Check the position of the sliding shutter on the inside of the photogate. Since the shutter is black, it is easy to miss its position. The shutter slides back and forth to block the phototransistor on the inside of the gate. If the inside of the gate is blocked (shutter is towards the outside of the gate), the photogate is in laser switch mode and the red LED will stay on all the time unless a laser is striking the phototransistor on the outside of the photogate. When the switch is towards the inside of the gate, the LED should only come on when the an object is inside the photogate and blocking the beam.

1360-vpg-btd-shutter.jpg

Note that this only affects post July ’03 BTD-style photogates where one side of the photogate is thicker than the other.
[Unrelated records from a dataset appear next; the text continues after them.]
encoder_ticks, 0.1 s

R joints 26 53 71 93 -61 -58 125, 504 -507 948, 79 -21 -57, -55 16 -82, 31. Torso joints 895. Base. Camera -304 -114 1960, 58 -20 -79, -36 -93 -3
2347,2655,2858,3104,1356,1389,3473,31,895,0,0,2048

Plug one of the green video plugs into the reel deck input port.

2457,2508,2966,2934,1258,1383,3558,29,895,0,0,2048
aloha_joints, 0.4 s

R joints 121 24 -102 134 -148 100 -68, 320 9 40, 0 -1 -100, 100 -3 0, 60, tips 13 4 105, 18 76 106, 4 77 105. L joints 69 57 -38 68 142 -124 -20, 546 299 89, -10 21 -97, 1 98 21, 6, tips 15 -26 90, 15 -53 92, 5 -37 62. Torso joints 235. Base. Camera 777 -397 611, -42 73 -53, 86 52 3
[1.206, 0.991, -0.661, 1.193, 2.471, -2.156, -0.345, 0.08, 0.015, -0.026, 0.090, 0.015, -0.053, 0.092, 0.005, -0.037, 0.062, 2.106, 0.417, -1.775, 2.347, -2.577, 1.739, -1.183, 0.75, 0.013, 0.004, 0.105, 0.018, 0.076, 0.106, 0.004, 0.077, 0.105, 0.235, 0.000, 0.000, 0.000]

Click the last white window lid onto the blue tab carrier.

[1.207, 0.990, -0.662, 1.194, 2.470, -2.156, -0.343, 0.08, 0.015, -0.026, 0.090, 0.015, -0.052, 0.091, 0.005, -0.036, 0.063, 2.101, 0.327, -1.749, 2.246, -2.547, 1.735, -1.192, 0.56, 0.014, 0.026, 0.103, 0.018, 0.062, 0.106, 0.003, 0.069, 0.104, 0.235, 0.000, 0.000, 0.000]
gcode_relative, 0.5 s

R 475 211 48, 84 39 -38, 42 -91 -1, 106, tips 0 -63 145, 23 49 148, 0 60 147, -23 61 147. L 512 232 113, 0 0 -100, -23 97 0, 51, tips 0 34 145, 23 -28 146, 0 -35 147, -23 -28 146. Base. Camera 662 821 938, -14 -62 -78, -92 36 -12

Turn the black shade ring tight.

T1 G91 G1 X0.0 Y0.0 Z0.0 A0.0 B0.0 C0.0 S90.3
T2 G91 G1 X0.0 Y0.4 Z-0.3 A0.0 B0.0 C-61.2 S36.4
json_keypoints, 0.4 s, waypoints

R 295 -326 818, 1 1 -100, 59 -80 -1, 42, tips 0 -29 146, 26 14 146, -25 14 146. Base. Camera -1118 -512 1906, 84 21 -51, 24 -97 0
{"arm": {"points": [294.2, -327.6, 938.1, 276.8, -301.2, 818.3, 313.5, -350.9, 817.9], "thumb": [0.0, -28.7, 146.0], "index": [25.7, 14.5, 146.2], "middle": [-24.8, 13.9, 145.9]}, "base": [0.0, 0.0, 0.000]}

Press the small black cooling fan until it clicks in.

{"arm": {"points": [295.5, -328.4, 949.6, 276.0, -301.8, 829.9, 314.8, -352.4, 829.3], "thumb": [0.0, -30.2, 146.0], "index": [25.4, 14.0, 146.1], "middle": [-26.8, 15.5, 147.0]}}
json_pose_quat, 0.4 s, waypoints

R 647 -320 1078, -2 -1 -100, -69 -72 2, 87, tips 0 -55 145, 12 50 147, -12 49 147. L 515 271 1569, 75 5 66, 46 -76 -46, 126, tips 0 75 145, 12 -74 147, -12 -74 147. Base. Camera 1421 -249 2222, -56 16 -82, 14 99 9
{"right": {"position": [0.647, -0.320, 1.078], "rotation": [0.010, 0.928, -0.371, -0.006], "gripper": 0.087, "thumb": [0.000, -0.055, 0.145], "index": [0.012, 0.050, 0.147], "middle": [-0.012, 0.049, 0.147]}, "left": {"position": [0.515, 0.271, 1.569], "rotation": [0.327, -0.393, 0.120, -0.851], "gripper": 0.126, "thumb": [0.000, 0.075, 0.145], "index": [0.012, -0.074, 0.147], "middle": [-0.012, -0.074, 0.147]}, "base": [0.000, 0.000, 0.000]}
Another problem that can keep photogates from working is a short in the BTD socket. Look in the white BTD socket on the gate; you’ll see six flat wires. If any are touching, they need to be separated. You can bend them slightly with a small screwdriver.

If these things don’t help, check that you are using the right cable. The connection is from the six-conductor clear plastic phone-style connector on the photogate end to the flat white BTD connector on the interface end. Note that you cannot use a motion detector cable, which will fit into the white BTD socket on the photogate and then run to the interface. If you use a four-conductor cable from an old photogate, the autoID function of the new gate will not work. The white BTD socket on the gate is used ONLY for daisy-chain setup from one photogate to another.